Portare la parola dentro l’immagine, anche e soprattutto quando la Parola è quella di Dio. Enrico Nicolò, attraverso la sua arte fotografica, desidera contribuire ad avvicinare l’uomo alla Verità e, in questo suo ultimo lavoro, ha scelto di farlo esprimendosi in latino, attraverso frasi estratte dalla Vulgata Clementina. Sed quae non videntur si compone di un corpus di immagini fotografiche, rigorosamente in bianco e nero, in cui, all’interno di lirici paesaggi, si stagliano messaggi tratti da brani della Sacra Scrittura. I brani sono scritti con il gesso su lastre di lavagna, materiale scelto non a caso, ma proprio perché si tratta di un minerale presente in natura, quindi meglio integrabile con il paesaggio stesso, che sempre riveste un ruolo fondamentale nei lavori di Nicolò ed è legato alla sua “poetica dell’Oltre”. Il riferimento alle Tavole della Legge è affiorante, insieme ad un certo carattere di iscrizione lapidaria, che pure rimanda all’escatologia. L’osservatore può così essere proiettato verso l’infinito, oltre l’esistenza terrena, verso la vita eterna.

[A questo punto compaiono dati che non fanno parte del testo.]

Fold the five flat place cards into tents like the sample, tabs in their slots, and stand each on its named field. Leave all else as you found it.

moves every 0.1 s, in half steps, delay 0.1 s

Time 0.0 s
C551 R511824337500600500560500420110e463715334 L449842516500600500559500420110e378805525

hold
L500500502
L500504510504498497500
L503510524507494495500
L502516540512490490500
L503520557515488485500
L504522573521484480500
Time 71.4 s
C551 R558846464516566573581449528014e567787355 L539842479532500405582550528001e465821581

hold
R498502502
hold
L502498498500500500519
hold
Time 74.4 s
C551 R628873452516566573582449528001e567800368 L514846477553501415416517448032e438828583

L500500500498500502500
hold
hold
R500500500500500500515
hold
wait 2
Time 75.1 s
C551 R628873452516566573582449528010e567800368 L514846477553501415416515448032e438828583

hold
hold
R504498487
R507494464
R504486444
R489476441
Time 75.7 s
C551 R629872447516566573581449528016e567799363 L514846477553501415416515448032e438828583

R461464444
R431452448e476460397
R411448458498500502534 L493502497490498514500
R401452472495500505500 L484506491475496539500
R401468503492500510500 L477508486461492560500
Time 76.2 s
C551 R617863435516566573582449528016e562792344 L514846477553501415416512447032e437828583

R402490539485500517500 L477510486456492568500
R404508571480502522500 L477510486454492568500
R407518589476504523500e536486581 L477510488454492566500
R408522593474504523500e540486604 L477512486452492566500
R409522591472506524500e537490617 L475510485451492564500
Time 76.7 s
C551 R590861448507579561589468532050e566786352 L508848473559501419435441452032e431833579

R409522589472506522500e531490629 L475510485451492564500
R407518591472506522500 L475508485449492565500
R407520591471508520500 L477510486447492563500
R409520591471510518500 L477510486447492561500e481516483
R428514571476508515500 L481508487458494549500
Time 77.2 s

Con la sua arte Nicolò vuole sempre trasmettere un messaggio positivo, di apertura, verso il bene, il vero, il bello, ovvero verso la bellezza del Creato. Secondo Nicolò l’artista, come ogni uomo, deve fare buon uso del suo tempo, trasmettendo un messaggio che possa contribuire ad elevare lo spirito dell’essere umano. E con l’arte sacra Nicolò “massimizza” tutto ciò. “Per me non è tanto importante fare arte in sé, ma comunicare un messaggio esistenziale”, dice l’artista, “ovviamente in forma artistica”. È per realizzare ciò che Nicolò ha spostato la sua attenzione dalla scrittura, che pure riveste un ruolo molto importante nella sua vita, alla fotografia, proprio per divenire un “fotopittore di paesaggi dell’animo”.
Nelle sue composizioni fotografiche, attentamente studiate, dove nulla è lasciato al caso, il paesaggio entra sempre prepotentemente nel discorso. È così anche in Sed quae non videntur, in cui le lastre di lavagna a volte sembrano quasi delle pietre miliari all’interno delle composizioni, come nell’immagine dove compare Vias tuas Domine demonstra mihi, in cui si chiede al Signore di mostrarci le sue vie… Vie tortuose, in salita, parzialmente nascoste da tornanti, a significare che la Verità si raggiunge solo con la pazienza, la perseveranza e la Fede. Et mansi in solitudine sottolinea qui le capacità introspettive dell’uomo nel suo cammino verso la Luce, sia che questo si compia tra verdi pascoli, impervi pendii o tra le onde del mare. Del resto la prima tavola recita Non contemplantibus nobis quae videntur, sed quae non videntur e racchiude tutta la poetica di questo lavoro di Nicolò, che ci esorta a non guardare alle cose che si vedono ma a quelle che non si vedono… fino ad arrivare all’ultima “epigrafe” Et vidi caelum novum, et terram novam, che si staglia contro la sfocata visione di una grande chiesa, una solida abbazia, a cui l’autore associa il suo messaggio di speranza.
Cinzia Folcarelli
Cinzia Folcarelli, Sed quae non videntur… dal visibile al trascendente, per andare “oltre”, in “Sed quae non videntur, serie fotografica di Enrico Nicolò, ‘La Voce — Periodico abruzzese’, anno 63°, n. 5, pagg. 5-6, Fossacesia (CH), settembre-ottobre 2014”, pag. 5.